Rather than seeing purpose and duty as something handed down to us by some kind of dictator, I see our duty as humans to make active choices about how to live life, and then even to be prepared to reconsider those choices as we gain experience. This is difficult, but who said life was supposed to be easy?

Religion, and other dictates and dogma, are comfortable security blankets, used to avoid the challenge of making choices of your own in an uncertain, complex world. Accepting that challenge and taking responsibility for your choices is anything but lying to yourself.

Great exhibition, well worth the 8-hour drive! Very encouraging seeing so many people lined up for Lucys exhibition on Sunday!:) My kids enjoyed the practical demonstration the museum staff gave, showing skull models and highlighting their differences.
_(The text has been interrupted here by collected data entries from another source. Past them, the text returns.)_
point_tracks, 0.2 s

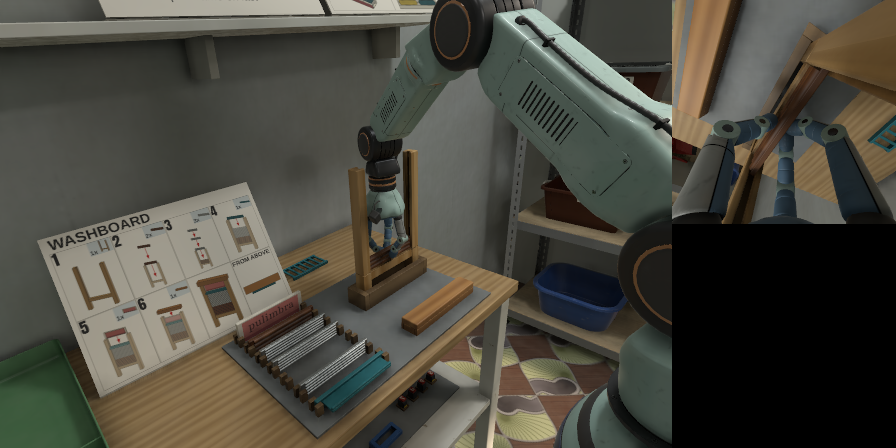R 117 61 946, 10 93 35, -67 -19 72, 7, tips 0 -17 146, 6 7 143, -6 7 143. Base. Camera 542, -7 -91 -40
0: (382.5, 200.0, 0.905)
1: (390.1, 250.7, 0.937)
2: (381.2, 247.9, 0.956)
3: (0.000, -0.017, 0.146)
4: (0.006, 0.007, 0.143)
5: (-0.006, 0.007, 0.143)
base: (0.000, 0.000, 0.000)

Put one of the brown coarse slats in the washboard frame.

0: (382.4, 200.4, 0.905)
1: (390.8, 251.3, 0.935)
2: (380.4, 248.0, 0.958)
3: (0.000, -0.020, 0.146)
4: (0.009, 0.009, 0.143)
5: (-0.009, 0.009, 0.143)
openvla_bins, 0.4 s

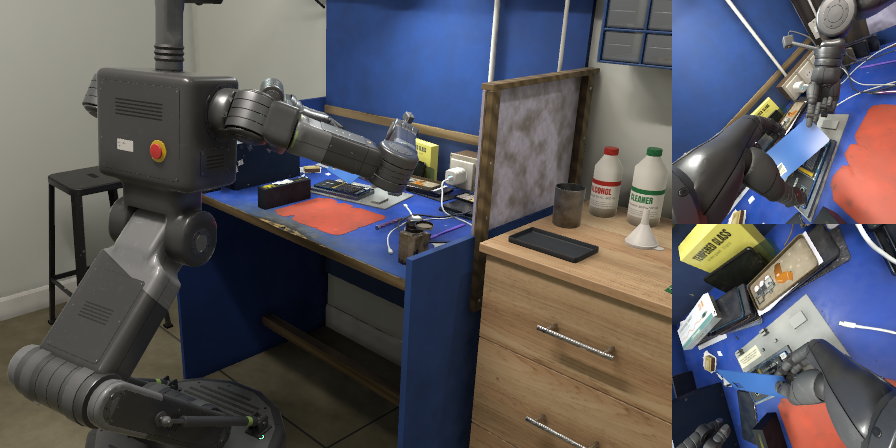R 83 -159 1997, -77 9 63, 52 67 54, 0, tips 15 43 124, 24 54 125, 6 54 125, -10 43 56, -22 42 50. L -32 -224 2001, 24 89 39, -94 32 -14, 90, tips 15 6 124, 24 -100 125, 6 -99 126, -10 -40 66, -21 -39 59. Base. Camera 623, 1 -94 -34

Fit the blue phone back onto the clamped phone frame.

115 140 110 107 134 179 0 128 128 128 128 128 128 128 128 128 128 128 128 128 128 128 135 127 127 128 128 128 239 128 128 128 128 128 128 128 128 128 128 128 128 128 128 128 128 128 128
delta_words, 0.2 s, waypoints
I see most/all commentors feel that reproductions would not inspire the way the genuine aritcle would. I tend to agree, my cristsism/suggestion was based on the comments in the original story that critics believe that sufficient measures are not beeing taken to ensure the safety of the specimens. In a similar vein, if the specimens were digitized wouldn't a digital version be available to MORE researchers than the originals now are (just email the mighty big solidworks attachment)?
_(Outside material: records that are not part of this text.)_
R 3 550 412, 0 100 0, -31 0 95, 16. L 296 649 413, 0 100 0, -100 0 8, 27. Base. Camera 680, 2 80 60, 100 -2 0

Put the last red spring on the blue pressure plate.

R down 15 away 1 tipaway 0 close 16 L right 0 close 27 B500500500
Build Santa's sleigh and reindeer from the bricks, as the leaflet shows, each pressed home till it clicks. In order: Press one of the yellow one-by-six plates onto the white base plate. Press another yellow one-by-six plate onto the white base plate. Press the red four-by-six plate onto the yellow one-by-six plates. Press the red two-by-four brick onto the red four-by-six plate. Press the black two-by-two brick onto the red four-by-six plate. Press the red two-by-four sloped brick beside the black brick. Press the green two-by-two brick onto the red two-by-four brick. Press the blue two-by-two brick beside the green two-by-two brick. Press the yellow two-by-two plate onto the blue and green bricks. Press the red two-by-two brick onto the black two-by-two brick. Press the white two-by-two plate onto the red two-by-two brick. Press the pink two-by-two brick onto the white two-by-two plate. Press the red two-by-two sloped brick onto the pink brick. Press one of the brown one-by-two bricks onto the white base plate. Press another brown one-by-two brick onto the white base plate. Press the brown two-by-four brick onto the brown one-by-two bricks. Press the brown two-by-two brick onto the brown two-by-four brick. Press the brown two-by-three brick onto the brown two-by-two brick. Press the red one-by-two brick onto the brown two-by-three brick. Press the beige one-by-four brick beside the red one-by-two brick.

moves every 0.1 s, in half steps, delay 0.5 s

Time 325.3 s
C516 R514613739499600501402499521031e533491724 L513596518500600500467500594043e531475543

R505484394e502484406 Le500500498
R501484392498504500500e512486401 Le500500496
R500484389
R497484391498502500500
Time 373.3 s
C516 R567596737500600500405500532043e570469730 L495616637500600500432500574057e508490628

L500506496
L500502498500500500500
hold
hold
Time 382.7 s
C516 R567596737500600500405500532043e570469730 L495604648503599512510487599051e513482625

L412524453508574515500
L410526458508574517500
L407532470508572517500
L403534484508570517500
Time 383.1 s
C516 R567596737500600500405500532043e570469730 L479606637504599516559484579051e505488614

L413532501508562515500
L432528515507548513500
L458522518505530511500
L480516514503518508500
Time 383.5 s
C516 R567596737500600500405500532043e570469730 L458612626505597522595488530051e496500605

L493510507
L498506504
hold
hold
By jasonmitchell (not verified) on 04 Sep 2007 #permalink

In a similar vein, if the [Lucy] specimens were digitized wouldn't a digital version be available to MORE researchers than the originals now are (just email the mighty big solidworks attachment)?

I recall once reading that one of the reasons the Piltdown fraud took so long to uncover was that all anybody could look at in detail were casts. Apparently you could see the originals to satisfy yourself the casts were an accurate reproduction, but then you had to work with the casts. The problem is, of course, faked aging stains and the like are not part of the cast, so many clews were missed.

Whilst I am not saying Lucy is a fake, the same point applies here: For each reproduction technology, some physical details don't reproduce. That doesn't mean the remains shouldn't be digitised or (and?) whatevered--of course they should--but you do have to be careful to remember and work within the limitations.